In the end, I told them that if they want to make a difference, they should perhaps stop whining and come to Israel. Israelis don’t live between the pages of Haaretz newspaper or in the Meretz party. The battle over the State of Israel’s character is taking place in the Bayit Yehudi party between the liberals and the conservatives, in the Likud and in all places where there is no hesitation over the need for a clear Jewish identity and a clear nation state.

 

We ended the conversation on good note. Both sides agreed that mixing religion and politics is fatal.

 

But last Friday it turned out that only others find these conclusions efficient. David Friedman’s appointment brought the politics out of the Reform movement and made it completely identical to the liberal J Street organization.

 

Friedman is not a clean slate. In the past, he wrote a problematic article in the Besheva website.

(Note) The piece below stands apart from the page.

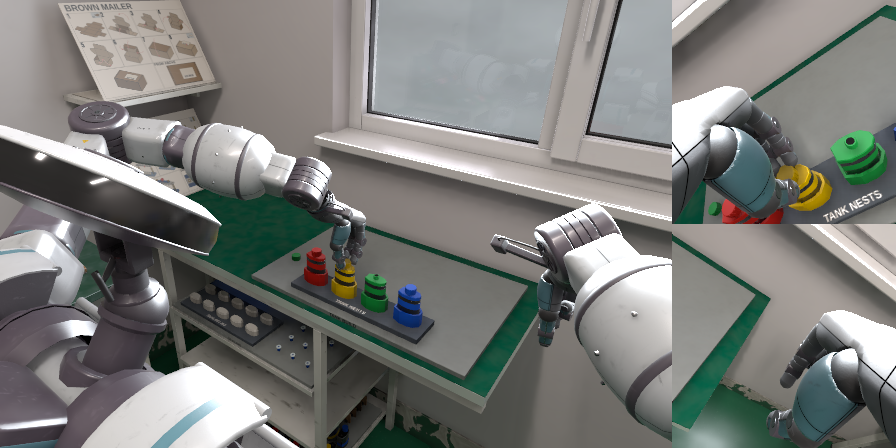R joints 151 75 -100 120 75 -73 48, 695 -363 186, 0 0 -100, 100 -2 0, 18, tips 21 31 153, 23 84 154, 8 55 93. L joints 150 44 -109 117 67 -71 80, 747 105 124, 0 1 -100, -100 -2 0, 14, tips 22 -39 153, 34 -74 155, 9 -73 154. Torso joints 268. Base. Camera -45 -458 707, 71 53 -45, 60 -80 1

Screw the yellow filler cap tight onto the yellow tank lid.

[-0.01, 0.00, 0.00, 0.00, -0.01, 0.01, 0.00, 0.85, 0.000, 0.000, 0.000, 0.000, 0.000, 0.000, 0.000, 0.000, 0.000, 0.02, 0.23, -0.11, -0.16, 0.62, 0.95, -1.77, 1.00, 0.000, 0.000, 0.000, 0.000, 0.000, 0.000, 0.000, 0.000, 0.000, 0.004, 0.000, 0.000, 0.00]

The words he chose to use in describing J Street were in the style of the Republican Tea Party or the radical right wing in Israel, but his opponents are not troubled by his choice of words, they are troubled by his political affiliation.

 

Here is what they wrote: “Mr. Friedman lacks the basic qualifications for the position. Unlike every other past holder of this important position, Mr. Friedman has no professional foreign policy experience. He has never been involved in these issues other than as a zealous partisan and financial supporter of settlement activity.”

 

It’s safe to assume that if we were talking about a different Friedman—New York Times columnist Thomas Friedman, for example—everything would appear different. If it were about him, the Reform movement would have likely published supportive ads in all newspapers. His inexperience and his support of a return to the 1967 borders would have been perceived as a badge of honor. The first Friedman, on the other hand, “lacks basic qualifications.”

 

I have never met the designated ambassador, I am unfamiliar with his qualifications, but I did follow his Senate hearing, and he spoke there like every other ambassador before him. His personal views in favor of the settlements even sounded restrained.

 

When he arrives, he will step into the shoes of Dan Shapiro, who was an excellent ambassador. Shapiro implemented President Barack Obama’s policy even when he understood reality better. Friedman will implement Trump’s policy when he decides what it is (and I am not convinced that there is a policy). Like Shapiro, he will have to get to know all parts of Israeli society, including those that are far away from his views. The most important qualifications he needs is to be a human being, to know how to shake hands and to smile at people. At some moments, he will have to have patience during boring ceremonies.

 

The Reform movement’s protest will not stop Friedman from reaching the US embassy in Tel Aviv or in Jerusalem, but it definitely harms the movement’s own path into Israeli society. We are responsible for them as the Jewish state. They are responsible to fulfill what they themselves are demanding.